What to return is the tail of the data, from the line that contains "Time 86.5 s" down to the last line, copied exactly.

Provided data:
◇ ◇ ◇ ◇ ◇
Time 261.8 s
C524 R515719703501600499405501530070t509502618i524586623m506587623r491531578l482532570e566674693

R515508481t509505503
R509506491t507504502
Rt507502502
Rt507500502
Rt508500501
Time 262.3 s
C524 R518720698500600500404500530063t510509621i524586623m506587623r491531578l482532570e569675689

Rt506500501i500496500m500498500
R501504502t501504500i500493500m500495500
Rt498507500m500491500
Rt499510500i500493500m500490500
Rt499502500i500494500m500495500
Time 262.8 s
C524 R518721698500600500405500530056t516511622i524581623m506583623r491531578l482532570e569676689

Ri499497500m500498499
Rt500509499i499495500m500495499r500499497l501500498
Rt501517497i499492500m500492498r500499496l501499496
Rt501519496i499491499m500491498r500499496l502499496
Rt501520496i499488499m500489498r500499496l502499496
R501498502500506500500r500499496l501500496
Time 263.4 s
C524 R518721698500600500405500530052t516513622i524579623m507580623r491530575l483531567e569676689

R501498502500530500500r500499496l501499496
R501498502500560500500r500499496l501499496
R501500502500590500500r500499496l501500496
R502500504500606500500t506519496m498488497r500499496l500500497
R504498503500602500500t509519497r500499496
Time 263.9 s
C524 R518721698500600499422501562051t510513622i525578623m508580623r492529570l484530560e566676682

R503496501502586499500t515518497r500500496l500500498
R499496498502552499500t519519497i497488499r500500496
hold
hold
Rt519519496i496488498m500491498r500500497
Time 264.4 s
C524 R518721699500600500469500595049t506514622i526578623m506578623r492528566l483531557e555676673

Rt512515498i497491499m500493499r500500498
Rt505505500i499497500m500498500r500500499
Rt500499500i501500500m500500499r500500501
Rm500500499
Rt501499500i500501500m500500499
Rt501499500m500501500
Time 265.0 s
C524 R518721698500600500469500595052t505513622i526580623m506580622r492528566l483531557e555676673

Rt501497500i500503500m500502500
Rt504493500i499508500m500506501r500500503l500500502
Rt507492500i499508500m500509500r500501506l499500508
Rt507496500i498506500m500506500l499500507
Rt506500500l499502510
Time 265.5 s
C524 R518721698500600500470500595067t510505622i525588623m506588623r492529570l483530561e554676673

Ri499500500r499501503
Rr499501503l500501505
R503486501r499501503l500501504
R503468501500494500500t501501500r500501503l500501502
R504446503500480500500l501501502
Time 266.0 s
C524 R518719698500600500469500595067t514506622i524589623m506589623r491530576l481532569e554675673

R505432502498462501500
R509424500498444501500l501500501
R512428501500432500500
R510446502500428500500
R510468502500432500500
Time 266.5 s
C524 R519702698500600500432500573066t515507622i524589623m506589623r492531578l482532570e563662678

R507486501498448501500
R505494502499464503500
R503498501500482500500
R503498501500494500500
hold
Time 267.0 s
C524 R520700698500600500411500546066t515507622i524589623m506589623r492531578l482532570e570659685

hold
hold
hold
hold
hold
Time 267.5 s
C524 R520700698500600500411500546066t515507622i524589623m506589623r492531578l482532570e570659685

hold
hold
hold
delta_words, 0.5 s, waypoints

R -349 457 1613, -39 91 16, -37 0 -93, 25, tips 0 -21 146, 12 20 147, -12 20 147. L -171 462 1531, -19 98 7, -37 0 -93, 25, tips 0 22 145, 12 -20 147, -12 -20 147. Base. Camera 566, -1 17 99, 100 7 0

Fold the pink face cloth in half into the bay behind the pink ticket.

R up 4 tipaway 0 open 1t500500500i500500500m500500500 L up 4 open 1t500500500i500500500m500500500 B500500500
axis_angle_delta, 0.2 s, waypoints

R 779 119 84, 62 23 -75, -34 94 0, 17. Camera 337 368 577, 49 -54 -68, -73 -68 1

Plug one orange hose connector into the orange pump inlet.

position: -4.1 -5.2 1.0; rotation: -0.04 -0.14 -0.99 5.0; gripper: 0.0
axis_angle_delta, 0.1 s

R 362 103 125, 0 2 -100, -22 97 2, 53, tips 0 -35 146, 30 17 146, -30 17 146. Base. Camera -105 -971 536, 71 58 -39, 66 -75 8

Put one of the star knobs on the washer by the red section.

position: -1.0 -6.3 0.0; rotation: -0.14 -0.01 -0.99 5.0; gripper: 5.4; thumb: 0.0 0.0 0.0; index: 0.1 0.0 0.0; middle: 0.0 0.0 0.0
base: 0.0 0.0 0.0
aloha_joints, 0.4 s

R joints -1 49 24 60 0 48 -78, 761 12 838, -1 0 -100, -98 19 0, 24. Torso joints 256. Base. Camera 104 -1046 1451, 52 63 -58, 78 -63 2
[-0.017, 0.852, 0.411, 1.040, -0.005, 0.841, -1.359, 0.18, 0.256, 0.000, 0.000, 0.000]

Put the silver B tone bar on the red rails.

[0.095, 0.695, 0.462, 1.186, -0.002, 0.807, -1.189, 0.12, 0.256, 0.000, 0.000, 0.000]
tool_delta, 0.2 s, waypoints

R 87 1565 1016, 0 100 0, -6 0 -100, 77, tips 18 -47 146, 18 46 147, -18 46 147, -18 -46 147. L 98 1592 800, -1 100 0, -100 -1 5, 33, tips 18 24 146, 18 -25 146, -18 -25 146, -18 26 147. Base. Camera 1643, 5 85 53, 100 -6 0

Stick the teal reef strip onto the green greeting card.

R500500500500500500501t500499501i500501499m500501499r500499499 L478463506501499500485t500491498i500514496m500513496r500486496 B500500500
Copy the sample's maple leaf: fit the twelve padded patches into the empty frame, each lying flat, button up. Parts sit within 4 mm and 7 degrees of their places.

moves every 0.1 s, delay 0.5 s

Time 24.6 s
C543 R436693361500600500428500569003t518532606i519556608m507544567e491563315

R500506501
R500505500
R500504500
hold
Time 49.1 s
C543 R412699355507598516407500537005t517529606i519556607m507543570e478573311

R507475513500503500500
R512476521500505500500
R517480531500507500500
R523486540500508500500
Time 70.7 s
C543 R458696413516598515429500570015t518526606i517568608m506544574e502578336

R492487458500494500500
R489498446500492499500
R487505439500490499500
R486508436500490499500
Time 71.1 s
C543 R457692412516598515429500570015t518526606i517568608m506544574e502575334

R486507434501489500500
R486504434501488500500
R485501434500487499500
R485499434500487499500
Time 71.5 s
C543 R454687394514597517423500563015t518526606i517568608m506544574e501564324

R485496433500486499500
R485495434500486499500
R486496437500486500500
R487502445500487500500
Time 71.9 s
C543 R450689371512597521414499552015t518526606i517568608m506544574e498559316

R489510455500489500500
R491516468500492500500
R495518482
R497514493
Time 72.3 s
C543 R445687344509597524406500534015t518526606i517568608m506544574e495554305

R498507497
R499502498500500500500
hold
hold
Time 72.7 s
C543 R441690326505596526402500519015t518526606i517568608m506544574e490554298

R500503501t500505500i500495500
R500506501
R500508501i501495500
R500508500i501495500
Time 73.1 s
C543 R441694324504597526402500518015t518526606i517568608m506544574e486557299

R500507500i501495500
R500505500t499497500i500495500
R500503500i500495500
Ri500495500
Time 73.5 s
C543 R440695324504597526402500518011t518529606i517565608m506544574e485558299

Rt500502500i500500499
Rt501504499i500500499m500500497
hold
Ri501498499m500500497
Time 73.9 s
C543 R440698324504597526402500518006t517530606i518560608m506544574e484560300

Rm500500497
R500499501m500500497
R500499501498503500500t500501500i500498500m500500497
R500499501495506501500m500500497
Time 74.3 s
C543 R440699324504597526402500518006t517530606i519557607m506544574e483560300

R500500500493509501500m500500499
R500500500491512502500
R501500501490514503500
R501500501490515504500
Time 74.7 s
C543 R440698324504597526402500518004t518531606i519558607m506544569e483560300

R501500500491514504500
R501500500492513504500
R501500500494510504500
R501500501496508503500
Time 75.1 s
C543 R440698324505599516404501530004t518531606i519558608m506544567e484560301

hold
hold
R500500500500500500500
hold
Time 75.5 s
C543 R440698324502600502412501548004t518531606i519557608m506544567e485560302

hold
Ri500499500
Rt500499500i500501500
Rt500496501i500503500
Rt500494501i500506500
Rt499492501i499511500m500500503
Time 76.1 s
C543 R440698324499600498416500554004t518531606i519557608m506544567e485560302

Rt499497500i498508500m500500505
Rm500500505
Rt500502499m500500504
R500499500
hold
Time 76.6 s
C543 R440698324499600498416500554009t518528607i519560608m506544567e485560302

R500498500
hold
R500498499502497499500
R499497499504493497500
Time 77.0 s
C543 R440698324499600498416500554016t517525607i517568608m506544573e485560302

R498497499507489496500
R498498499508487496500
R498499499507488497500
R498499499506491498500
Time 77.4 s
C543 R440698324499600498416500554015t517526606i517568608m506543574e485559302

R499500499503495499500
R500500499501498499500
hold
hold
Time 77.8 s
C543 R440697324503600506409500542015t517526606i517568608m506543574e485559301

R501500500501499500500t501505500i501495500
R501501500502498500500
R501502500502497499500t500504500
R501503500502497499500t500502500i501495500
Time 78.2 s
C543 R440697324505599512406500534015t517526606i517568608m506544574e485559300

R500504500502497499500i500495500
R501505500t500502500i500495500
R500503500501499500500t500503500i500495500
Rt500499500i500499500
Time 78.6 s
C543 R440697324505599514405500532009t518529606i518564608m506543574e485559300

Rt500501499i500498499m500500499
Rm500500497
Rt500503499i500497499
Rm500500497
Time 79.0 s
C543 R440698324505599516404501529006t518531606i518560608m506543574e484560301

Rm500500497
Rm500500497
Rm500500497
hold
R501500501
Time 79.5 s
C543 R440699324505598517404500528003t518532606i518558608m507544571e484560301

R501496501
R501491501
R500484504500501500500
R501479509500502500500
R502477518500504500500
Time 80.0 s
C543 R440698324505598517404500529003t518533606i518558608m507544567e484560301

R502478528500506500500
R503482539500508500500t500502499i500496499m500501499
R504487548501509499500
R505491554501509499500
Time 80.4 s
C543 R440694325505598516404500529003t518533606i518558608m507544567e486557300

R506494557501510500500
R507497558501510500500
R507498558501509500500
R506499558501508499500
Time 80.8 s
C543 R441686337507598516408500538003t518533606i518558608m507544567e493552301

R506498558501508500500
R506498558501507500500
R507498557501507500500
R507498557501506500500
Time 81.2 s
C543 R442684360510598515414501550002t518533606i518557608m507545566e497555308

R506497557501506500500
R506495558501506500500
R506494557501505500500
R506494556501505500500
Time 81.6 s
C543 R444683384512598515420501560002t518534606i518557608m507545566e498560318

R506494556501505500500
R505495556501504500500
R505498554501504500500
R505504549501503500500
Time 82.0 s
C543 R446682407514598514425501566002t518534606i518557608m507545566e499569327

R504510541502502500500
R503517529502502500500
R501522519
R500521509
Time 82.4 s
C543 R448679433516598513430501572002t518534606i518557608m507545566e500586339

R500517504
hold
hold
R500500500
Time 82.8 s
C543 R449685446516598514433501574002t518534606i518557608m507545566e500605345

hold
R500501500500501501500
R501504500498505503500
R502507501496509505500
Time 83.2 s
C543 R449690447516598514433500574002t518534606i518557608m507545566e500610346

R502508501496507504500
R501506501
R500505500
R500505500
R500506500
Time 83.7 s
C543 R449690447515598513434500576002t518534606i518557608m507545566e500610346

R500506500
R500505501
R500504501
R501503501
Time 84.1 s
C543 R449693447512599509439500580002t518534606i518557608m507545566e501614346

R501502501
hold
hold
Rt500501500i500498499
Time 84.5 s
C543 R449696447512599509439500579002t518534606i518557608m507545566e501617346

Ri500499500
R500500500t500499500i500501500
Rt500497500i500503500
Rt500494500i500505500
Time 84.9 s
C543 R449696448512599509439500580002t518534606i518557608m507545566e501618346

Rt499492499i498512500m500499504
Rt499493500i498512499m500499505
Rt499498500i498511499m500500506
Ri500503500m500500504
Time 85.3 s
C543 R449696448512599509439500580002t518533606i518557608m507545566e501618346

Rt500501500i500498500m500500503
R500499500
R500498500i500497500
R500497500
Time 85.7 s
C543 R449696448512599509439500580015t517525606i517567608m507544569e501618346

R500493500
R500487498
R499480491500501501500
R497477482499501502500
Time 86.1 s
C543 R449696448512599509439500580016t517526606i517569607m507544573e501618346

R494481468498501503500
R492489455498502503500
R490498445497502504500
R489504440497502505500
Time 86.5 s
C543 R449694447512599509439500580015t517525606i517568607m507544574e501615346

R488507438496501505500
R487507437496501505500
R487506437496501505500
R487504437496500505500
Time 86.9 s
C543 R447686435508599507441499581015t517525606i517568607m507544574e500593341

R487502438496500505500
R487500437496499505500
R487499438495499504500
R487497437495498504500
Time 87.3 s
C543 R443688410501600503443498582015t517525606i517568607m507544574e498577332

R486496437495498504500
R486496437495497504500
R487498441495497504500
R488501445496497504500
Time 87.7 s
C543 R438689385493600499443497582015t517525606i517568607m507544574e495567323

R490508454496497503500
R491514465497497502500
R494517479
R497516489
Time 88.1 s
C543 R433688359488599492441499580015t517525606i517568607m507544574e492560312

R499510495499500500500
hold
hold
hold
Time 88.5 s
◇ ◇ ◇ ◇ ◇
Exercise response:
Time 86.5 s
C543 R449694447512599509439500580015t517525606i517568607m507544574e501615346

R488507438496501505500
R487507437496501505500
R487506437496501505500
R487504437496500505500
Time 86.9 s
C543 R447686435508599507441499581015t517525606i517568607m507544574e500593341

R487502438496500505500
R487500437496499505500
R487499438495499504500
R487497437495498504500
Time 87.3 s
C543 R443688410501600503443498582015t517525606i517568607m507544574e498577332

R486496437495498504500
R486496437495497504500
R487498441495497504500
R488501445496497504500
Time 87.7 s
C543 R438689385493600499443497582015t517525606i517568607m507544574e495567323

R490508454496497503500
R491514465497497502500
R494517479
R497516489
Time 88.1 s
C543 R433688359488599492441499580015t517525606i517568607m507544574e492560312

R499510495499500500500
hold
hold
hold
Time 88.5 s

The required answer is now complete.